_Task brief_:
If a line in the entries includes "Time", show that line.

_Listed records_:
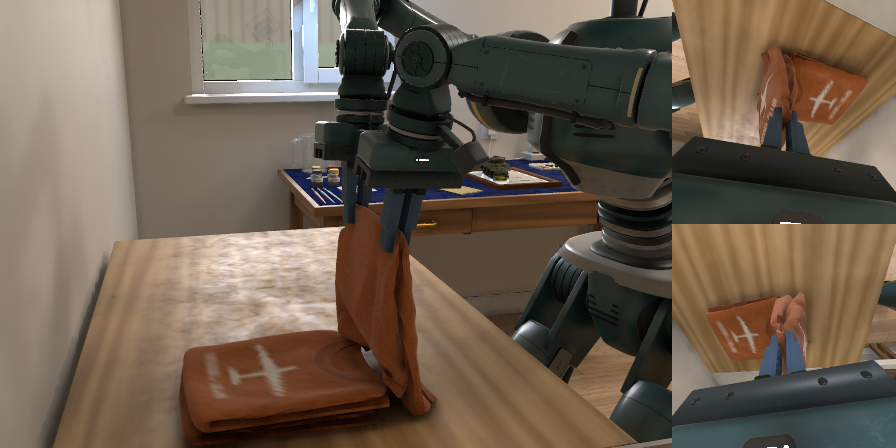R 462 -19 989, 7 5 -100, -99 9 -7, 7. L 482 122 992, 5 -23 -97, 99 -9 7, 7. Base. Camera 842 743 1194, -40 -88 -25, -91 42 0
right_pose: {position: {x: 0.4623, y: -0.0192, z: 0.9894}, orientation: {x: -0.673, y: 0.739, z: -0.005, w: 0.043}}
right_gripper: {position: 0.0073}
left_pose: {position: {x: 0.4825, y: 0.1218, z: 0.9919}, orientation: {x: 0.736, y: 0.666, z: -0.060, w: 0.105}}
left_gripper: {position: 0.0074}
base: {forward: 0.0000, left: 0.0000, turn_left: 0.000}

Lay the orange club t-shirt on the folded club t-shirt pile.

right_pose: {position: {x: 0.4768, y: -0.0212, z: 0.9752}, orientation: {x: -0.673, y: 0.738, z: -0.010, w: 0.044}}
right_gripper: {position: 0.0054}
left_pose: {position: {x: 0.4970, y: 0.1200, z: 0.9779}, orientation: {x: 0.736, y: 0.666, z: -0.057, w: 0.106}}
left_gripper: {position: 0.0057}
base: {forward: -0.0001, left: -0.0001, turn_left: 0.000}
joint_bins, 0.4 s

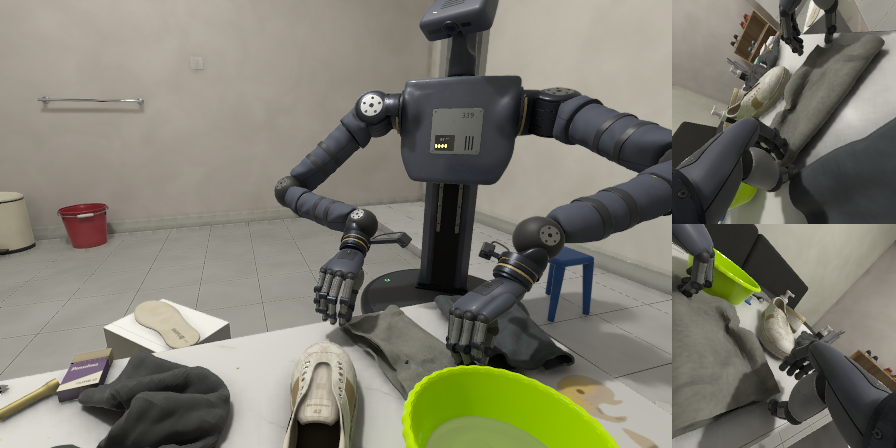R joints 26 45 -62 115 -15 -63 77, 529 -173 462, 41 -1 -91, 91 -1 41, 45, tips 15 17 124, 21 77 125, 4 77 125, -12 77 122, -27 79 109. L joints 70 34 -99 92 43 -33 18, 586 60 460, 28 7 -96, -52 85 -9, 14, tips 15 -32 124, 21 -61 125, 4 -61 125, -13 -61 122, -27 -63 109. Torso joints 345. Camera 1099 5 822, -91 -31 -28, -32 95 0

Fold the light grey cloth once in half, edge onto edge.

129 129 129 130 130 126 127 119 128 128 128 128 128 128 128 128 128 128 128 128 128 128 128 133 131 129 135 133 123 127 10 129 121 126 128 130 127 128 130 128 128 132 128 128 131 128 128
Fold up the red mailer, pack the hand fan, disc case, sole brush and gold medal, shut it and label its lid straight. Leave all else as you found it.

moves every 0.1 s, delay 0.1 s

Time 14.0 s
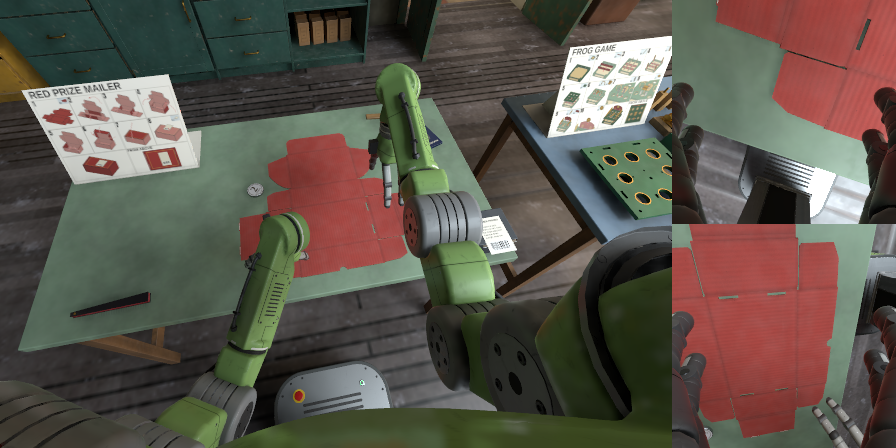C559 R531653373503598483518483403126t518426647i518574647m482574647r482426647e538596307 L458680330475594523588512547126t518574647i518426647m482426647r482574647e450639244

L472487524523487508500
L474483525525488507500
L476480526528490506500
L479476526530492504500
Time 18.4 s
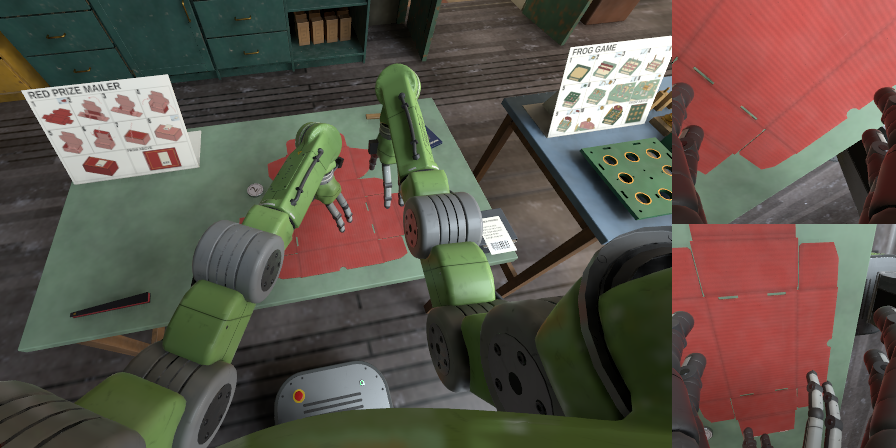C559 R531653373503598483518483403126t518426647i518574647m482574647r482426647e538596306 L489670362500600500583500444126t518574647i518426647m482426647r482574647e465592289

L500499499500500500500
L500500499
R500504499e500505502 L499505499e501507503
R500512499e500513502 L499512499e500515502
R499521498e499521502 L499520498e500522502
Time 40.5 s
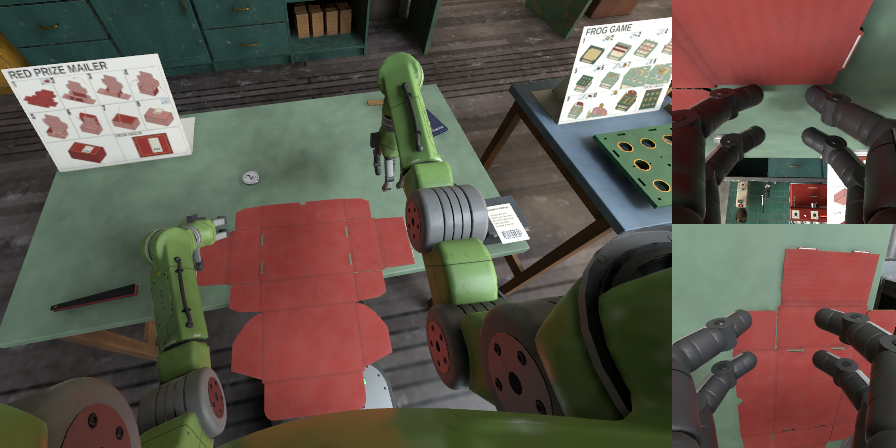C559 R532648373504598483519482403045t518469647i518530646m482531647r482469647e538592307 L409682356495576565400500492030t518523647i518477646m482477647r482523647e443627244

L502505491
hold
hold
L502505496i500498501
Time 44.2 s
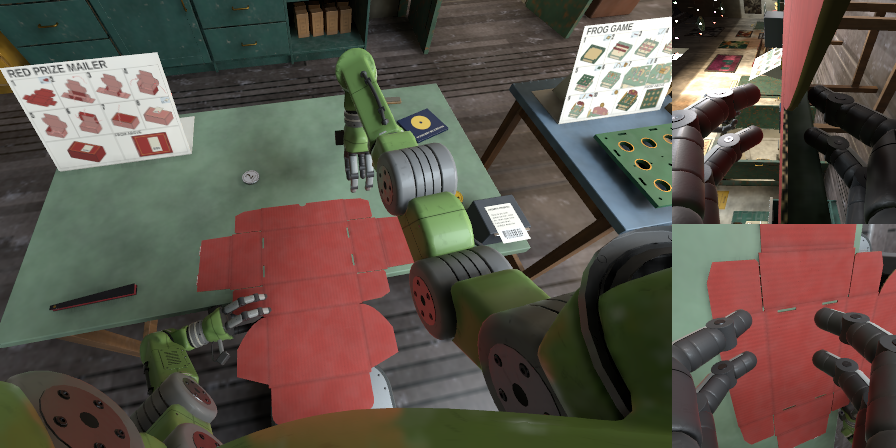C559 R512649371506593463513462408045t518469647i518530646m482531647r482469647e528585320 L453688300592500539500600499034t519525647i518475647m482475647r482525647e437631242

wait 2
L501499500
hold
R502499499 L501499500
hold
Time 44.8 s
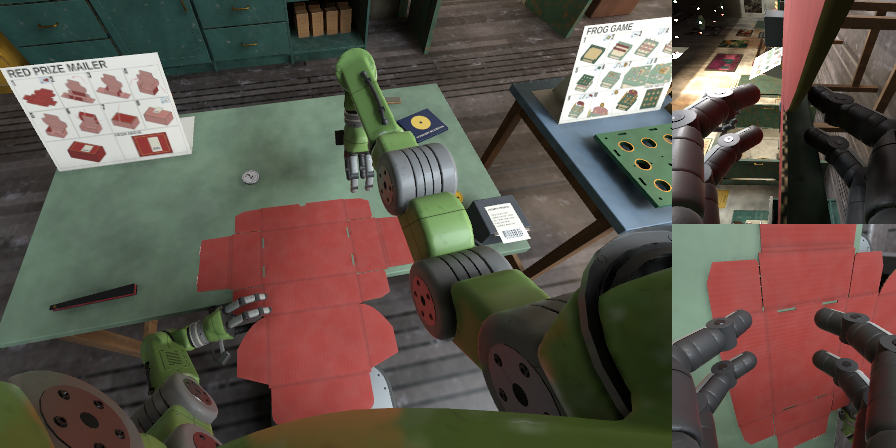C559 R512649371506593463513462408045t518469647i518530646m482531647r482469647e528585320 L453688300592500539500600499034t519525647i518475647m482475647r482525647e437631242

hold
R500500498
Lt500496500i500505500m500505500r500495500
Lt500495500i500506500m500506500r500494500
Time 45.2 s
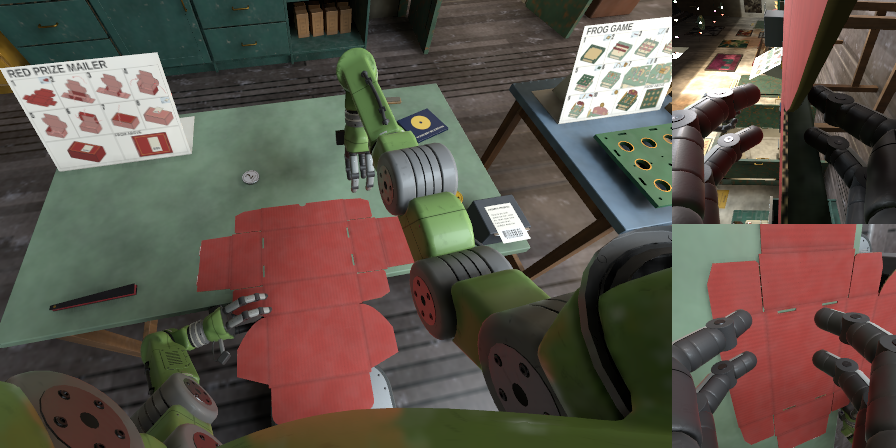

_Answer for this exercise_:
Time 14.0 s
Time 18.4 s
Time 40.5 s
Time 44.2 s
Time 44.8 s
Time 45.2 s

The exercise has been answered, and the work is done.